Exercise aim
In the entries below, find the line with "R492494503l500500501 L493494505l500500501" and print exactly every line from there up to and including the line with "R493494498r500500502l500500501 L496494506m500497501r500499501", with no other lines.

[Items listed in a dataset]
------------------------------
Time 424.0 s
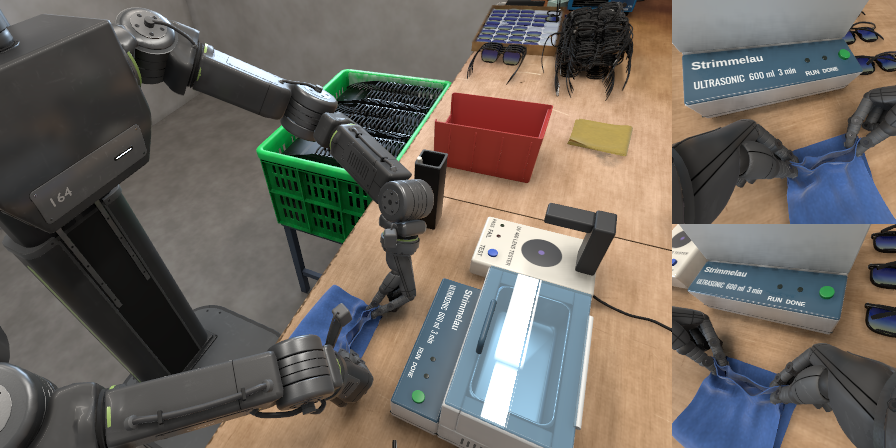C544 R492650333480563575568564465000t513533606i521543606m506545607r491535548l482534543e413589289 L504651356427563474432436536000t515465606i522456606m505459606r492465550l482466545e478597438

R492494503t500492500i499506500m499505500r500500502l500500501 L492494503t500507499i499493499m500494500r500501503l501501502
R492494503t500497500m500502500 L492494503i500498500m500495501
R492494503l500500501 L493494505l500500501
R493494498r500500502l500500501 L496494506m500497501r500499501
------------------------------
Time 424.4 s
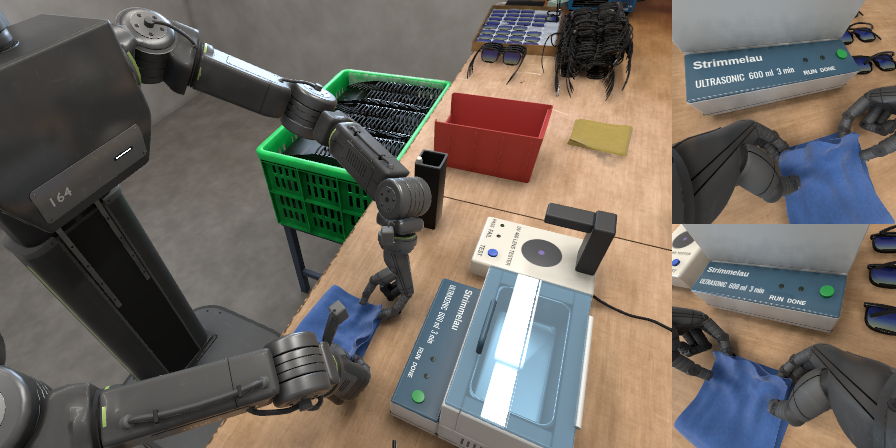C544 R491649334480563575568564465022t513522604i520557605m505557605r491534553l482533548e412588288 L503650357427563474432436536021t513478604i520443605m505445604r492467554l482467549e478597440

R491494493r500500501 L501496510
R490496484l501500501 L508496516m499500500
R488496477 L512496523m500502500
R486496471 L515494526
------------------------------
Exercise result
R492494503l500500501 L493494505l500500501
R493494498r500500502l500500501 L496494506m500497501r500499501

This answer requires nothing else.